Whole Wheat Zucchini Oat Waffles for Two

Whole Wheat Zucchini Oat Waffles for Two | Veggie and the Beast

Last summer The Beast and I planted a community garden with tomatoes, green beens, herbs, peppers, and zucchini. Despite the variety of seeds in the ground, we mostly just reaped zucchini…like, a LOT of zucchini. Really big zucchini. I mean seriously.

Whole Wheat Zucchini Oat Waffles for Two | Veggie and the Beast

We ate so much zucchini that I got a bit zucchini’d out, if you will. I made a very tasty galette with grilled corn, put together an addictive chocolate zucchini cake, and ate more zucchini slices in my salads and sandwiches than I care to think about.

As irony would have it, this year we have no community garden, but I’m craving zucchini like whoa. I blame this Buzzfeed article.

Whole Wheat Zucchini Oat Waffles for Two | Veggie and the Beast

Like carrots in carrot cake, adding zucchini to baked goods does not result in a vegetable flavor or texture. The squash adds moisture, and a boost of fiber and nutrients meaning that any baked good involving the veggie can probably be considered health food. It’s science.

All joking and misguided justifications aside, these waffles really will start your morning off right. They’re quick to put together, and include wholesome, nutrient-dense ingredients like whole wheat pastry flour, old-fashioned oats, Greek yogurt, zucchini…and then just a bit of butter and dark brown sugar, because we all need a little fat and sweetness in our lives. The resulting waffles are lightly sweet and fluffy on the inside, but crisp and golden on the outside. They’re hearty without being heavy, and filling without weighing you down for the rest of the day.

Whole Wheat Zucchini Oat Waffles for Two | Veggie and the Beast

This recipe makes enough for two people (two waffles each), and each serving boasts 18 grams of protein, nearly 7 grams of fiber, 30% of your daily calcium needs, and under 400 calories. What! Yes.

Whole Wheat Zucchini Oat Waffles for Two | Veggie and the Beast

Healthy, homemade, bring-on-the-day breakfast for the win.

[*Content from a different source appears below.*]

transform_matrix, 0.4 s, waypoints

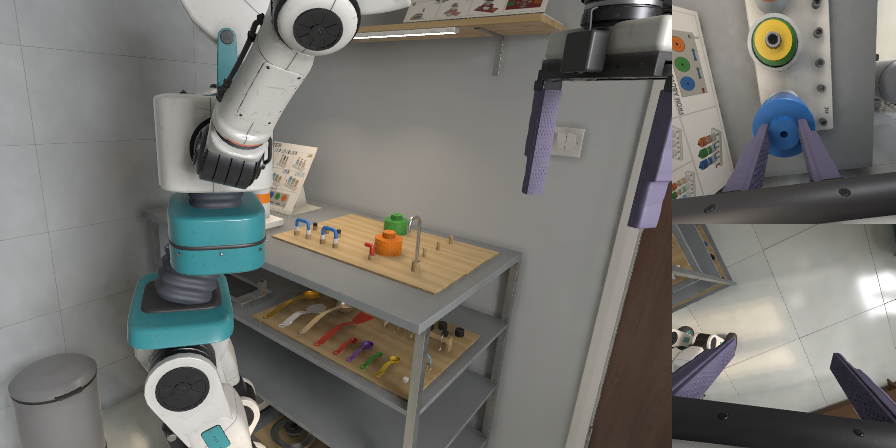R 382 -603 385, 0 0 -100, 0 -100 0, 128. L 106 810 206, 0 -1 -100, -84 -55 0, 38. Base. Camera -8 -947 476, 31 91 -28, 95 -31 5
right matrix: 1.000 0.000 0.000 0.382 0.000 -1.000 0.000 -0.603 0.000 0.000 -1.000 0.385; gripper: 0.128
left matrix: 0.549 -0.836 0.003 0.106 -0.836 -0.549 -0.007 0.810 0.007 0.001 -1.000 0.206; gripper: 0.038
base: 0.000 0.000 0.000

Whole Wheat Zucchini Oat Waffles for Two

Whole wheat zucchini waffles that are lightly sweet and fluffy on the inside, but golden and crisp on the outside! Packed with calcium, fiber, and 18 grams of protein in each serving.

Yield: 2 servings

Prep Time: 10 minutes

Cook Time: 10 minutes

Total Time: 20 minutes

Ingredients:

  • ¾ cup Greek yogurt (I used 2% plain)
  • ½ cup grated zucchini* (I also peeled mine, but it's not necessary)
  • 1 large egg
  • 1 tablespoons butter, melted
  • 1 teaspoon vanilla extract
  • ¾ cups whole wheat pastry flour
  • ½ cup old-fashioned oats
  • ½ tablespoon baking powder
  • 1 tablespoons dark brown sugar
  • ¼ teaspoon salt
  • ½ teaspoon ground cinnamon

Directions:

  1. Preheat your waffle iron.
  2. Combine yogurt, eggs, melted butter, and zucchini in a large bowl.
  3. In a separate bowl, whisk together the flour, oats, baking powder, brown sugar, salt, and cinnamon.
  4. Stir the dry ingredients into the wet ingredients until just combined. The batter will be thick, but that's what keeps your waffles crisp on the outside and fluffy on the inside! No one likes limp waffles, am I right?
  5. Coat your waffle iron with nonstick spray, then scoop the batter onto the waffle plates. Cook the waffles according to your waffle iron's instructions. My waffle iron makes two deep-pocket waffles at a time, so I had to cook my waffles in two separate waves.
  6. Top with maple syrup (or whatever you want), and enjoy!

*After grating my zucchini, I placed it in a paper towel and squeezed it to get out the excess water.